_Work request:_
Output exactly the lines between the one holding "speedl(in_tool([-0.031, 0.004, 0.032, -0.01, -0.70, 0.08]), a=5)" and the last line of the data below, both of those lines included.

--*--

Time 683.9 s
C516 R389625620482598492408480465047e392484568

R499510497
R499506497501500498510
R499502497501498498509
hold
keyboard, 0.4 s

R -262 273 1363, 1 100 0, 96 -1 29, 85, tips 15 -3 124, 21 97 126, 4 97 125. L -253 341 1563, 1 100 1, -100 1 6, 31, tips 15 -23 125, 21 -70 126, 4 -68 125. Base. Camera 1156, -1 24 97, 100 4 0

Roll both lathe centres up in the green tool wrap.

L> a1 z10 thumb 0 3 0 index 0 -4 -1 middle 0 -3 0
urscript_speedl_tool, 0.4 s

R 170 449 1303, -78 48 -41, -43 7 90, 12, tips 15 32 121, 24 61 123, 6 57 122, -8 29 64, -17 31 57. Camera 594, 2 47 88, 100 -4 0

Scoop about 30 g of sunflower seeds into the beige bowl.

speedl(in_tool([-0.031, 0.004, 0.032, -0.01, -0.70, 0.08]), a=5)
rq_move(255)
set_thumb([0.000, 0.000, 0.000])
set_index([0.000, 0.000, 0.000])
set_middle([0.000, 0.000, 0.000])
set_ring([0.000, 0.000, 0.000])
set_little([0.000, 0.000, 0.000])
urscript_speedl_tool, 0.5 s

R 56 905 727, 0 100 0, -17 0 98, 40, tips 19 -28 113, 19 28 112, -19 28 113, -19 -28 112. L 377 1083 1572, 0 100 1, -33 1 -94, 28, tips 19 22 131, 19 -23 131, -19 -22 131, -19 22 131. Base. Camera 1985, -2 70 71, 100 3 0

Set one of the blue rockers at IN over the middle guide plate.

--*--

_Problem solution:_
speedl(in_tool([-0.031, 0.004, 0.032, -0.01, -0.70, 0.08]), a=5)
rq_move(255)
set_thumb([0.000, 0.000, 0.000])
set_index([0.000, 0.000, 0.000])
set_middle([0.000, 0.000, 0.000])
set_ring([0.000, 0.000, 0.000])
set_little([0.000, 0.000, 0.000])
urscript_speedl_tool, 0.5 s

R 56 905 727, 0 100 0, -17 0 98, 40, tips 19 -28 113, 19 28 112, -19 28 113, -19 -28 112. L 377 1083 1572, 0 100 1, -33 1 -94, 28, tips 19 22 131, 19 -23 131, -19 -22 131, -19 22 131. Base. Camera 1985, -2 70 71, 100 3 0

Set one of the blue rockers at IN over the middle guide plate.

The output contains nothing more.